Establishing a clearinghouse and streamlining prior authorization would be a challenge that would require the federal government to mandate or incentivize insurance companies, health systems, and providers to share information among themselves and standardize their practices. However, researchers and medical doctors tend to agree that decreasing the administrative load would mean more people can access more affordable care when they need it, according to the AMA, which can be all the more crucial at a time of high inflation.

Health care spending a major focus for US

Americans have seen a slew of health care reform bills over the past decade, and the COVID-19 pandemic brought health spending under more scrutiny. The U.S. did see a bump in health care spending in 2020, but by 2022, it represented a similar share of the GDP as it did before the pandemic, according to the KFF Health System Tracker.

Americans faced price hikes in rent, groceries, and other services immediately following the coronavirus pandemic, and while inflation is beginning to cool, those prices are still elevated compared to 2019.
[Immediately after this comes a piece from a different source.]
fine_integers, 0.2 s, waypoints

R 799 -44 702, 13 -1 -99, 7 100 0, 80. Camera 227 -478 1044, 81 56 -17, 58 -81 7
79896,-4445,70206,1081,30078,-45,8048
General inflation outpaced growth in health care spending in 2022, but experts warn that in 2024, employer-based health care coverage will rise at the fastest pace in years. Debbie Ashford, the North America chief actuary for Health Solutions at Aon, said this was because insurance contracts with providers are locked in for several years, so employer-based insurance lags a bit behind the general economy.

So, as medical providers seek to keep up with rising costs of wages and goods, they will demand higher rates from insurance companies in 2024, and Americans will likely see a chain reaction of rising costs.